Или — переводит взгляд на бледное запястье с синюшными венами — боится попросту. Наверняка ведь такого не переживал; экстрактов да пары глотков настойки не то, что перепить, даже опьянеть не хватит. Если так, то и не признается, молчать до последнего станет. Ведь как это, главарь двудушничьей своры, а страшится.
Гриф хмыкает, отводя руку. Но не уходит.
Дрожь стихает еще через четверть часа. Зато дыхание начинает биться: то затихает, сонное совсем; то частится, как у загнанного. Веки дрожат беспокойно — видится что-то, степное и страшное; по-другому не сочетается. Гриф настойку приканчивает методично, короткими глотками, с расчетом, чтоб на рассвете только кончилась. Мало ее, чтоб опьянеть, а вот согреться, да слегка расслабиться, в самый раз.

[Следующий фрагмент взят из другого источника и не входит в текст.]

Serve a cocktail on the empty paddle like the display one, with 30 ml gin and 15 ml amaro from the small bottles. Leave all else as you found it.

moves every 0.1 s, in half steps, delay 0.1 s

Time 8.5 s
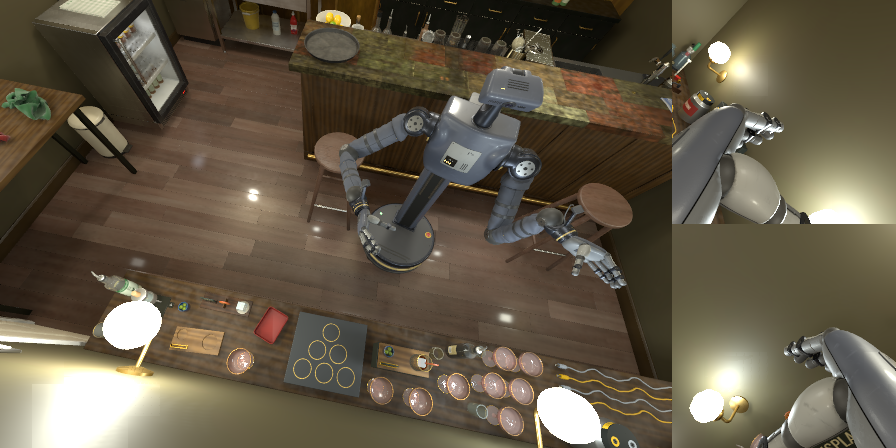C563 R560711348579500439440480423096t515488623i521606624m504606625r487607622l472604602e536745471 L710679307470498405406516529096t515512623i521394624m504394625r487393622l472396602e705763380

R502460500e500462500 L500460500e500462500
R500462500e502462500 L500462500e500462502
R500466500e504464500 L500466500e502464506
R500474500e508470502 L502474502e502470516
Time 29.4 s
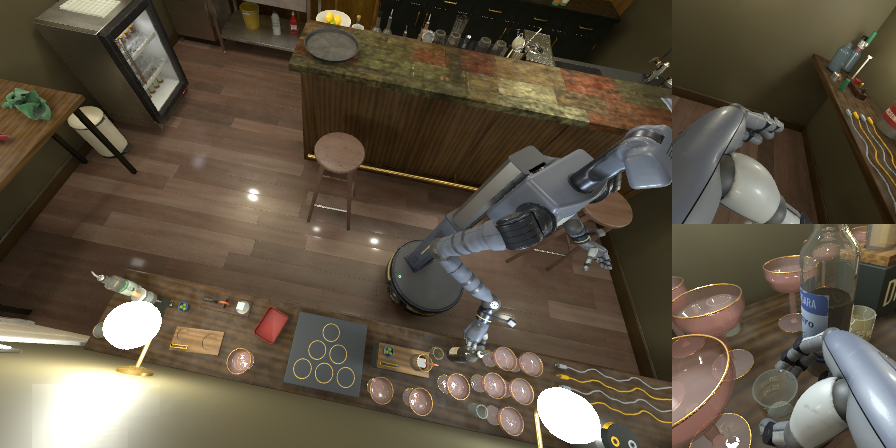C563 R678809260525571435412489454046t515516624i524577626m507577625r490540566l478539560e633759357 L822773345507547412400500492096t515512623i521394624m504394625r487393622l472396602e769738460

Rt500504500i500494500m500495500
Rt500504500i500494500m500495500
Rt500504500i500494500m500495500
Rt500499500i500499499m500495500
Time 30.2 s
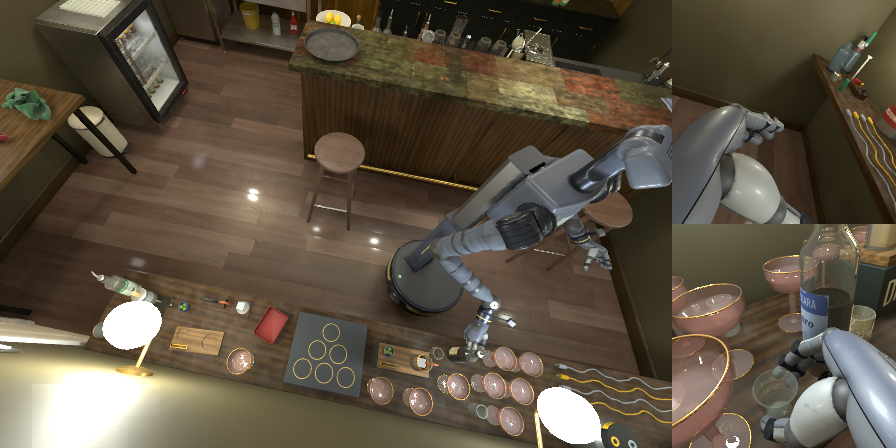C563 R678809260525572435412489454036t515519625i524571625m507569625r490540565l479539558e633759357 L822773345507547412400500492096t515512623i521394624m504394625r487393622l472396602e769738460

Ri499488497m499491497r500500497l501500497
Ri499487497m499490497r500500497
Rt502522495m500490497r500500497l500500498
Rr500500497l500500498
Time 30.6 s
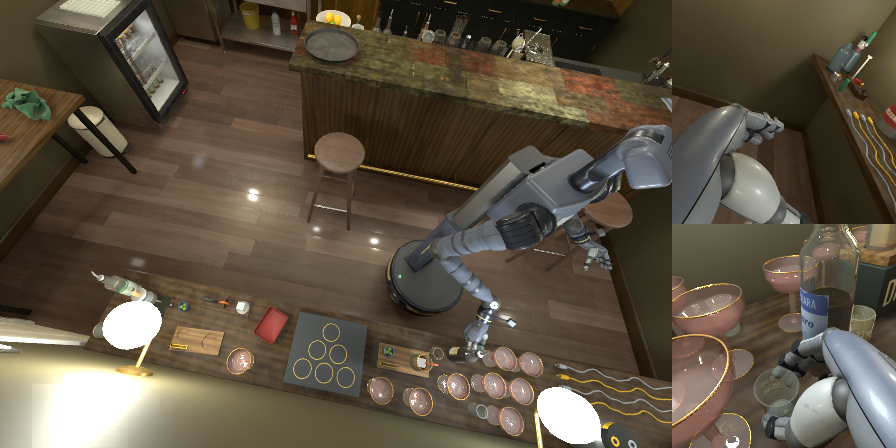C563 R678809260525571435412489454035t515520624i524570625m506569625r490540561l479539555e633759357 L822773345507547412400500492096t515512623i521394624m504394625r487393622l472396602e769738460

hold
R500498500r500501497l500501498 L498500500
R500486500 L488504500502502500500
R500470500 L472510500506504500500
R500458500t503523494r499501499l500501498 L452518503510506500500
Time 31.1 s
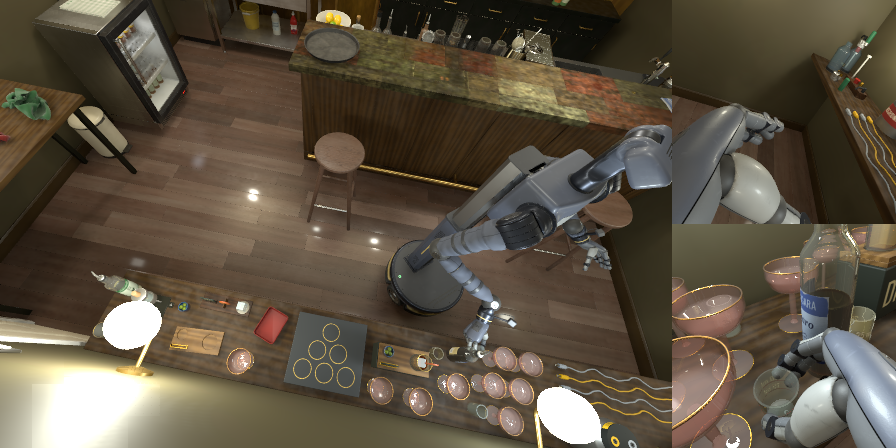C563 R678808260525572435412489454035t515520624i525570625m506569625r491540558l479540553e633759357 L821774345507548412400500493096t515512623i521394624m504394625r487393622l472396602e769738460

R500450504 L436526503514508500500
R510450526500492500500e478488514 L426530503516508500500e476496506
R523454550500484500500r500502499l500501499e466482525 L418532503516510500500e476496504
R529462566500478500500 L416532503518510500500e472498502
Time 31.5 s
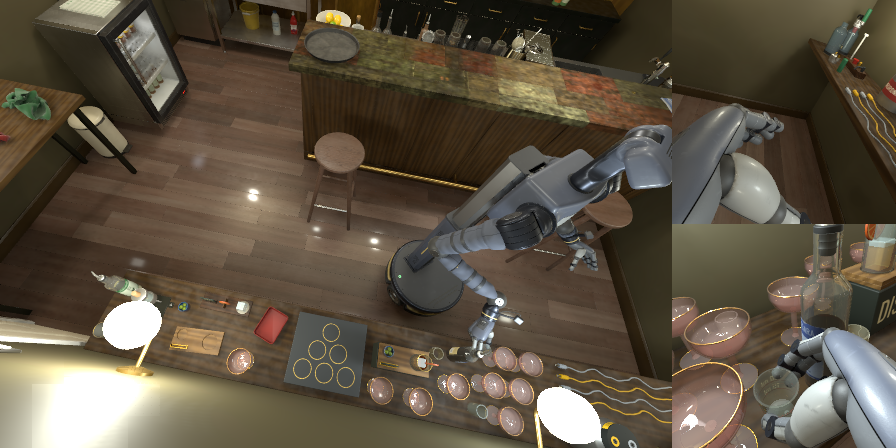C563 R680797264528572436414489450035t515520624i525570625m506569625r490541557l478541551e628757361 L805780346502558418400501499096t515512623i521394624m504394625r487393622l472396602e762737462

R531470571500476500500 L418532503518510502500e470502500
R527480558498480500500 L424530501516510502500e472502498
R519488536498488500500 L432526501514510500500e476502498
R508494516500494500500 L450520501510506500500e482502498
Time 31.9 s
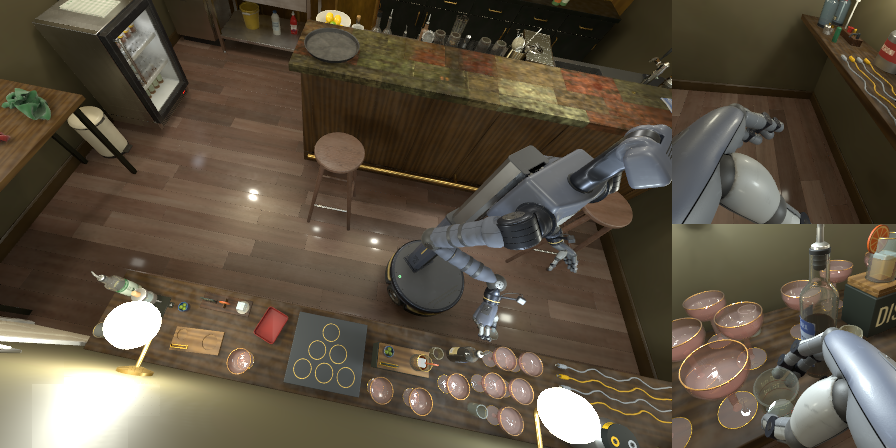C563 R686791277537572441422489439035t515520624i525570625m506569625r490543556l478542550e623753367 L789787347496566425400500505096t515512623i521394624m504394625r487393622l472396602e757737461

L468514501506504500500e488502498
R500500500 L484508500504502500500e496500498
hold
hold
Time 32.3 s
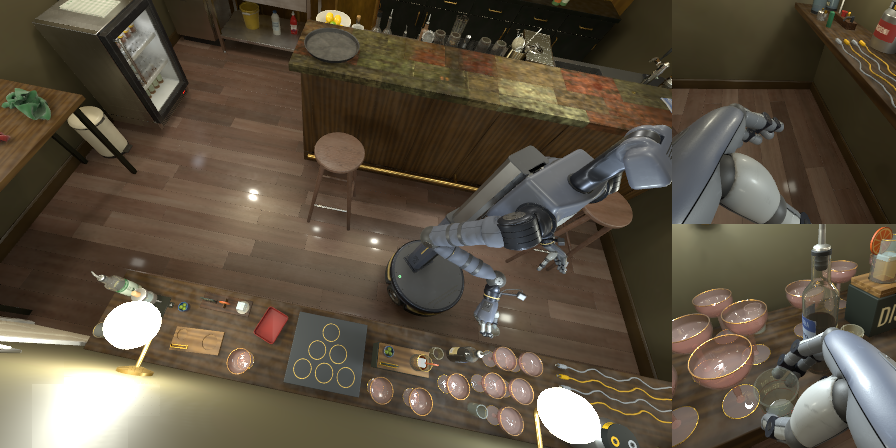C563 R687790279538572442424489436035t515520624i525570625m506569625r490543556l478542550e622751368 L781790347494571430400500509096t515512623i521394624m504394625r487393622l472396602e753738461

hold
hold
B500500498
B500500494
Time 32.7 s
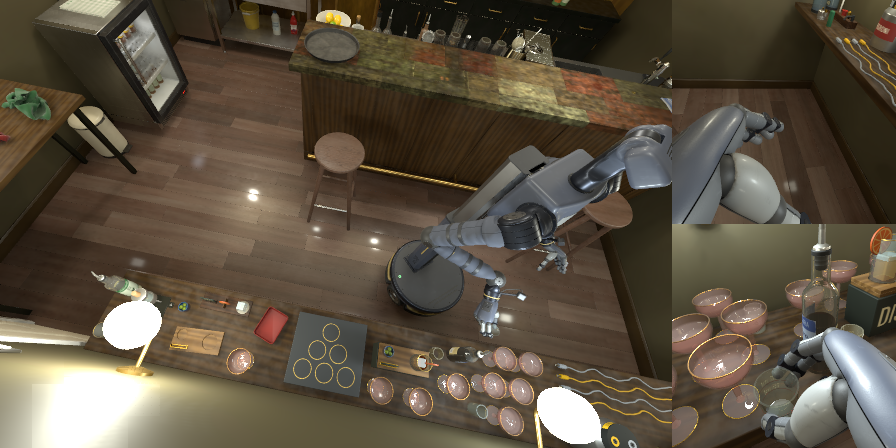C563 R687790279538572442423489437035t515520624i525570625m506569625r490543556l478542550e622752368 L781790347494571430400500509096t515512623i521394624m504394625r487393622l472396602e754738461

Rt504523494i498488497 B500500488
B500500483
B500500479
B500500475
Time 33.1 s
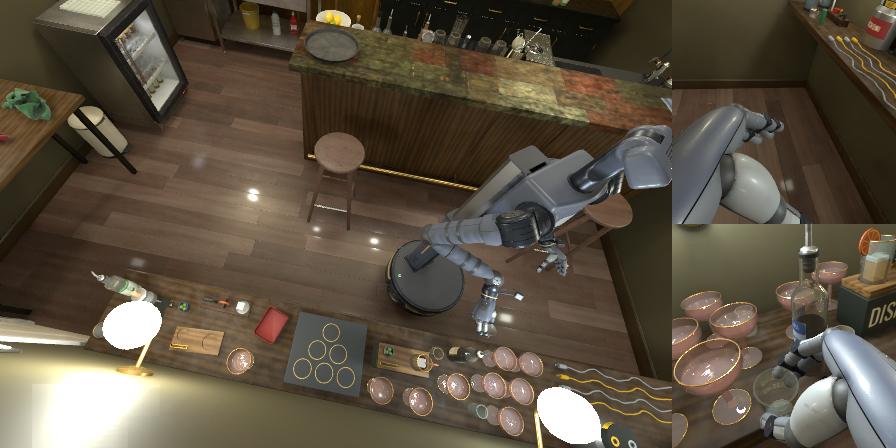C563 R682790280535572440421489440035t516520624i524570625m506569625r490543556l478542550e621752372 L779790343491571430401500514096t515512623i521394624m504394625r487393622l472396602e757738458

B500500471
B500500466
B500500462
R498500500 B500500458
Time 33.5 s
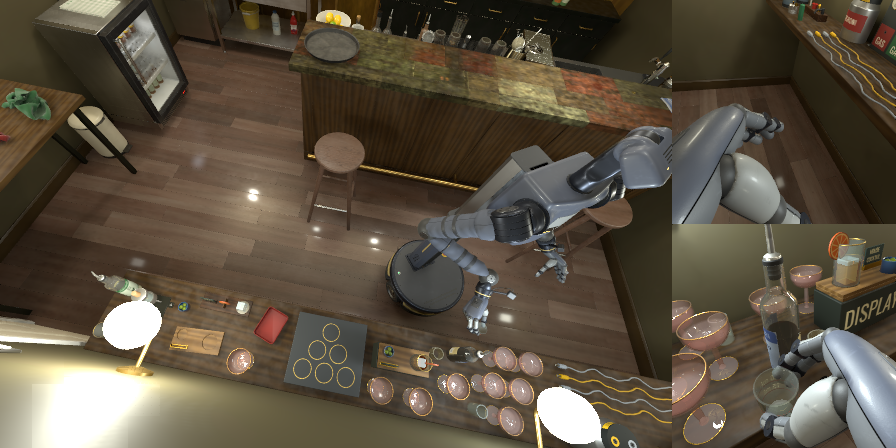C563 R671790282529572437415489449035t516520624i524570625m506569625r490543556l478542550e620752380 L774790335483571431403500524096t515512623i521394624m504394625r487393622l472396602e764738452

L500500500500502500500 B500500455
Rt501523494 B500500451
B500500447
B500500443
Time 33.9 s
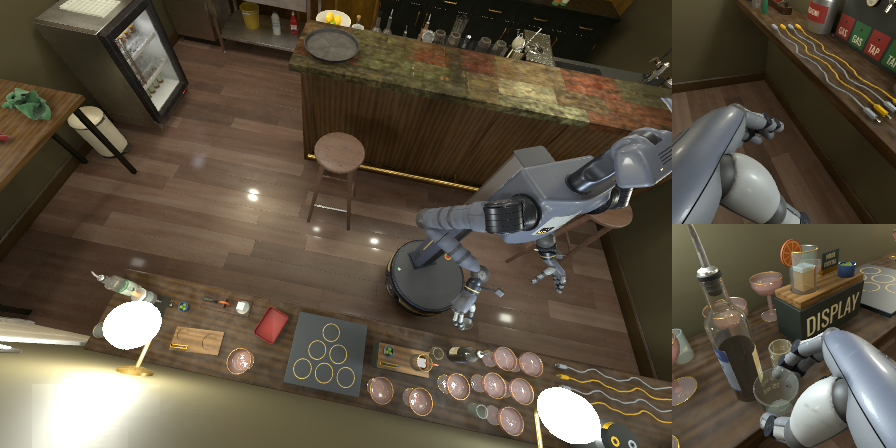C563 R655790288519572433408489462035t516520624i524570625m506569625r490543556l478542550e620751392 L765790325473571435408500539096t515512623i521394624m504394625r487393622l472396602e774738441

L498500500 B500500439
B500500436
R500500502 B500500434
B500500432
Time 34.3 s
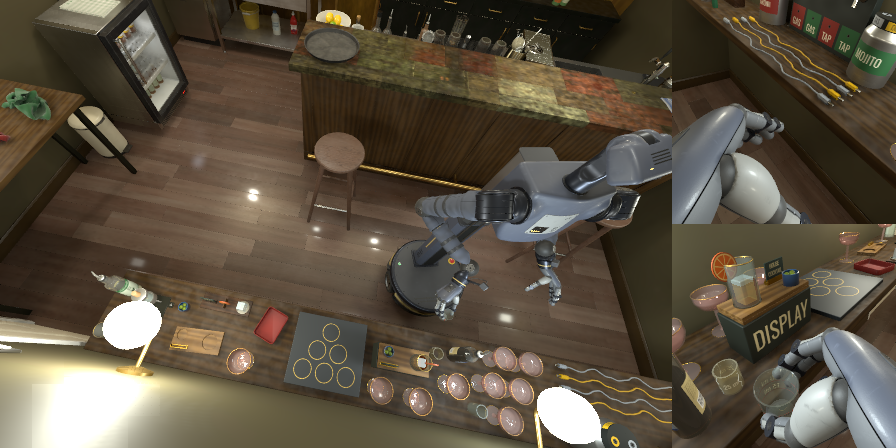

Думает: будить или твирину оставить, как бы не прогадать, еще больше не вымотать. Но тот сам к нему подвигается — не спит, значит, хоть вид и делает. Гриф поднимает брови такому доверию — не думает, щенок, что его отпихнут. То ли настолько пакостно сделалось, что плевать становится, пусть отталкивают, только б присутствие чужое, успокаивающее, рядом почувствовать. Черт ведь разберешь, думает он, задумчиво рассматривая затылок, почти уткнувшийся ему в бедро. Сам ведь даже с заточкой у ребер не скажет.
Он снова к настойке прикладывается. Хорошо бы, чтоб горечь и его ум отравила, думать бы не позволяла. Все простым сделала. А так сиди, просчитывай, что для кого лучше будет и как из этого выгоду сделать.
Но того так и не сгоняет.
На рассвете Ноткин сам сторонится. Садится, кутаясь в куртку, запахивает плотнее — ран разглядеть не дозволяет. Да Грифу и не надо особо. Раз подняться может, значит, горячка сошла.
Взгляд исподлобья хмурый, но глаза ясные, хорошие. Ни твириновки, ни болезни — теперь радужку можно разглядеть, землянисто-рыжий ободок. Можно себя похвалить, ладно управился.
— Спасибо, — говорит, словно челюсть от этого сводит.
Гриф с отстраненным любопытством наблюдает, как он сползает с ящиков. Первым делом подбирает свое окровавленное тряпье, которое свитером было. А потом и бинты по карманам рассовывает — чтобы ничего на грифовских складах не осталось?
— Потом еще сможешь рассчитаться, — миролюбиво отзывается он.
Ноткина, кажется, успокаивает. Все обыденно и привычно до скрипа, ворье просто так ничего не делает. Даже помощь — и ту продает.
— Сегодня пришлю кого-нибудь с описанием, кто порезал, — широким жестом сгребает свои обереги-амулеты, даже не пересчитывая. — Бураху расскажу, что помог, — взгляд колкий, щекотный. — Ты с него благодарность стрясти шанса не упустишь.
Гриф выразительно губы кривит — мол, а чего пасовать-то? Вдруг действительно получится панацеей для своих разжиться, попытка не пытка. Благодарность менху — это хорошо, это полезно. Только Ноткин все равно больше занял.
— Должен буду, — добавляет твердо. Сам, видать, хорошо понимает, что сбереженная жизнь дороже выходит.
Гриф машет ладонью — иди уже. Подумает, что еще с требовать можно; и когда — это почти так же важно.
И перебирает пальцами по таки утащенному в карман ремешку.